| Abstract Title: | Multi-Omics Reveals Metabolically Versatile Bacterial Mercury Methylators in Marine Oxycline |
| Presenter Name: | Heyu Lin |
| Company/Institution: | The University of Melbourne |
| Session: | Special Session - Meta-omic and geochemical approaches to linking microbial activity to biogeochemical mercury cycling |
| Day and Session: | Friday 29th July - Session One |
| Start Time: | 06:00 UTC |
| Co-Authors: | Heyu Lin |
Abstract Information :
Methylmercury (MeHg) is a potent neurotoxin that bioaccumulates in marine environments. The production of MeHg is a microbially-mediated process requiring the hgcAB gene pair long considered to be carried by anaerobic microorganisms. However, recent studies have demonstrated the potential for MeHg production in low-oxygen aqueous environments, although the microbes responsible for methylation remain largely unknown.
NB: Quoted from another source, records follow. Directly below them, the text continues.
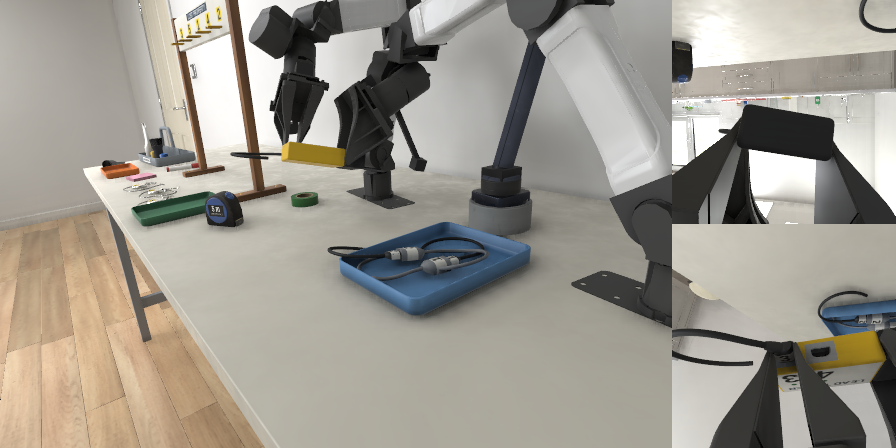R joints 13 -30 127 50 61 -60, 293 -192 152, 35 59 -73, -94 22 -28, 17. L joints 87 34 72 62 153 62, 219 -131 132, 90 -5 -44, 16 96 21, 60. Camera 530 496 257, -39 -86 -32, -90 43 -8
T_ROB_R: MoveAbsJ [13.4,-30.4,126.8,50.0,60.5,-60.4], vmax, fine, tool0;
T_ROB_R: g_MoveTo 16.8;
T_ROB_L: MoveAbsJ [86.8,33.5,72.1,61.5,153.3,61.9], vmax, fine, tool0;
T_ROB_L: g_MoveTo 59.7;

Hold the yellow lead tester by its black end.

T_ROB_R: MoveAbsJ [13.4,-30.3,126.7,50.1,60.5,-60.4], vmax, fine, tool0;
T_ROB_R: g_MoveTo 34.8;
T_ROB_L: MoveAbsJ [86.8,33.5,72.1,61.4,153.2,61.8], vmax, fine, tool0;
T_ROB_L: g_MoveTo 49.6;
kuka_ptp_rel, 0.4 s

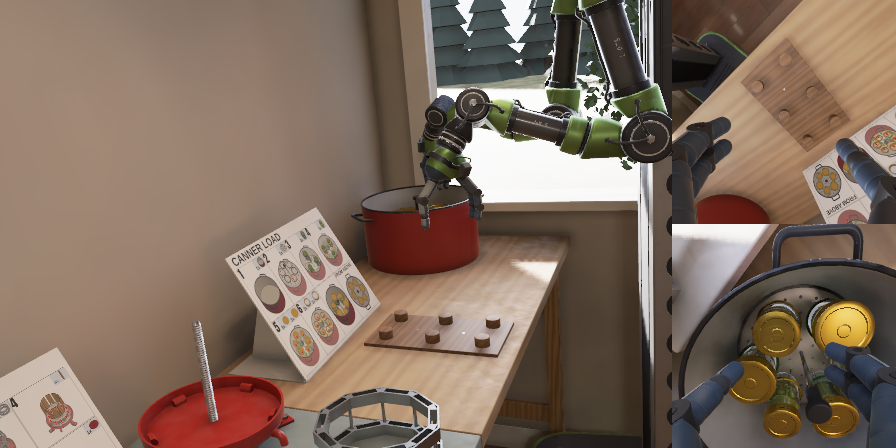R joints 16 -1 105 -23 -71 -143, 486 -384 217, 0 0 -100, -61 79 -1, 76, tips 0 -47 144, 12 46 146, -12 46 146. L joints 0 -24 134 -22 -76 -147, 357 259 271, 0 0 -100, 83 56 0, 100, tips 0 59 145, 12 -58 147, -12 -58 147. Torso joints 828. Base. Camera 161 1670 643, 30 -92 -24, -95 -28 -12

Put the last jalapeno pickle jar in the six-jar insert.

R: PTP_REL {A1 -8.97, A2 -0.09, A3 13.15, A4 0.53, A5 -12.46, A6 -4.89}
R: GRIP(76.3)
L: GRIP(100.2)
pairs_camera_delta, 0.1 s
In this study, we performed large-scale multi-omic analyses of well-defined redox gradients in Saanich Inlet (SI), British Columbia, to study the potential for Hg methylation and the putative metabolic traits of Hg methylators. Calditrichaeota, SAR324 and Marinimicrobia were identified from metagenomes as putative new Hg methylating groups in SI, in which Marinimicrobia showed the highest level of hgcA transcription. Putatively novel HgcAB proteins were also detected in the metaproteomic dataset. The functionality of Marinimicrobia-hgcAB genes was validated by protein homology modelling and these genes were further found in multiple public metagenome datasets, supporting a key role in marine Hg cycling. Furthermore, the genomic capabilities of these new Hg methylators were studied and indicated a degree of oxygen tolerance. Our findings thus reveal previously unrecognized marine microbial Hg methylators with a greater oxygen tolerance and broader habitat.